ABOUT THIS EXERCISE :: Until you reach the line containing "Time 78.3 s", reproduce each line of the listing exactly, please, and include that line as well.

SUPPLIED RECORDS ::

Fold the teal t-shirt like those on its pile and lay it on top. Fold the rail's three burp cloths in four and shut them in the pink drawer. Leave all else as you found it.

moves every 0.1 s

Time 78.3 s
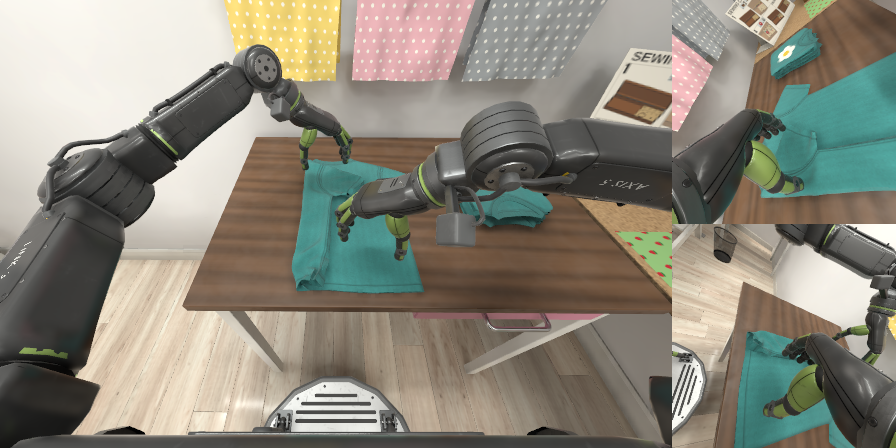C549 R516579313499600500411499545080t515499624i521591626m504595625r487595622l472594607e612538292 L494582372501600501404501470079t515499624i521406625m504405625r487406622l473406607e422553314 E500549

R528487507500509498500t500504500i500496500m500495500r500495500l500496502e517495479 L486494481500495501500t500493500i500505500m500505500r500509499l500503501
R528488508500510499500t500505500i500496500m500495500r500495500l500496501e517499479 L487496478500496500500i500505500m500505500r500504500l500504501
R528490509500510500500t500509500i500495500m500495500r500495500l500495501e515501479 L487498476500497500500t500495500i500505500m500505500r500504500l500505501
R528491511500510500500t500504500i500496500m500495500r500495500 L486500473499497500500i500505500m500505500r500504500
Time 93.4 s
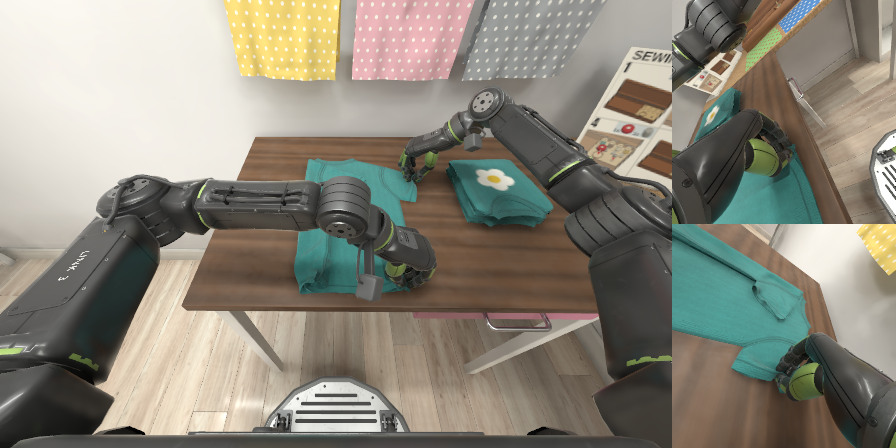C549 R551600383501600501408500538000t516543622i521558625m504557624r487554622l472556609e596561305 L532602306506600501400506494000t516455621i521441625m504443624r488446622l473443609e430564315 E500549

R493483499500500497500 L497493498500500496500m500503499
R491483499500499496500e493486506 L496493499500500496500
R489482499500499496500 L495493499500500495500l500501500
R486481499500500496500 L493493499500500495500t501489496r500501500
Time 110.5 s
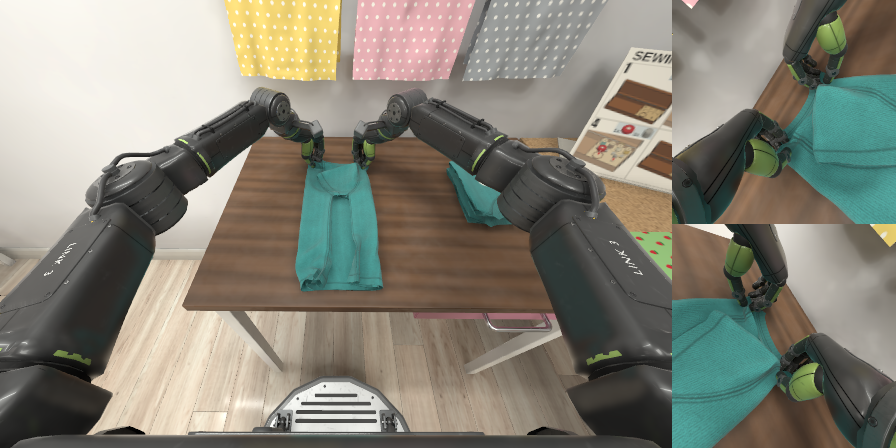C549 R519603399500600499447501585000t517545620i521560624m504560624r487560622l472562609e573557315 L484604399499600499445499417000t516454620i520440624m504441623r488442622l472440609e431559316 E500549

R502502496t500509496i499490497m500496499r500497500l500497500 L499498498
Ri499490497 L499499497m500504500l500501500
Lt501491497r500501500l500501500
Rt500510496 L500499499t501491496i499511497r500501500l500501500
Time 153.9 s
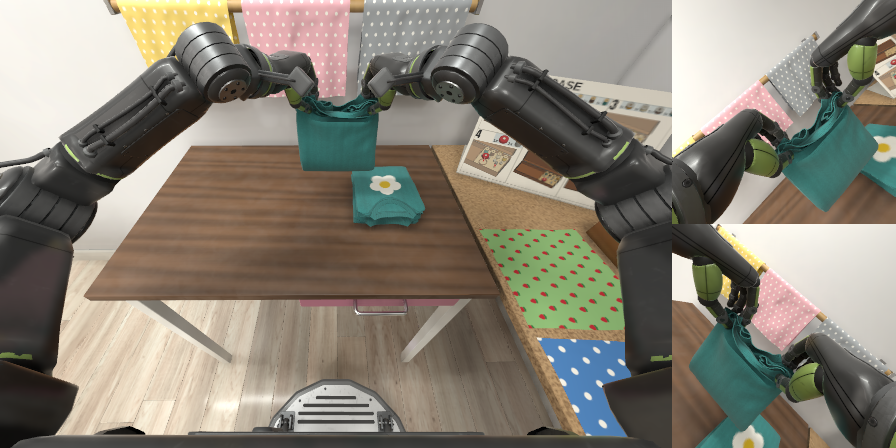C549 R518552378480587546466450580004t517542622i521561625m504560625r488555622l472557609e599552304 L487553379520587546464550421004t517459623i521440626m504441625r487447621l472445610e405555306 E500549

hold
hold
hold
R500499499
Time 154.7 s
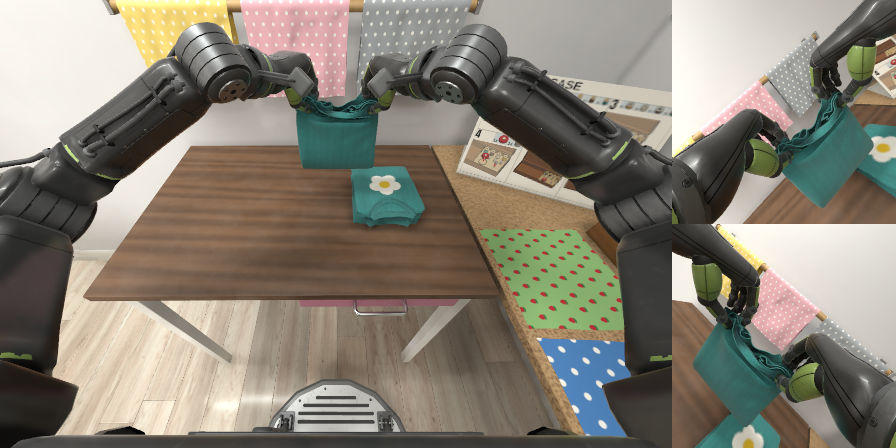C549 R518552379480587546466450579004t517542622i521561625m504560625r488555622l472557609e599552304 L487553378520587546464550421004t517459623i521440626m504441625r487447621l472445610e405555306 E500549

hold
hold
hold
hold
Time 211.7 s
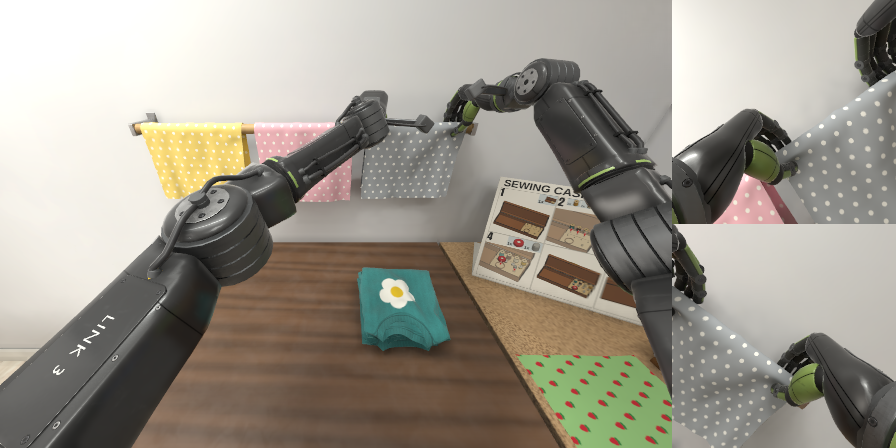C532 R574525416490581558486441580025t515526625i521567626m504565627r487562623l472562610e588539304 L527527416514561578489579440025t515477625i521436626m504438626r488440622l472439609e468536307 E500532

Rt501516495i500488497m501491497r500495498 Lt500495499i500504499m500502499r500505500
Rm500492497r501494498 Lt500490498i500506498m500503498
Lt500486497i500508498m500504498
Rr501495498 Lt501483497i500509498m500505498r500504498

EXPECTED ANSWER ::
Fold the teal t-shirt like those on its pile and lay it on top. Fold the rail's three burp cloths in four and shut them in the pink drawer. Leave all else as you found it.

moves every 0.1 s

Time 78.3 s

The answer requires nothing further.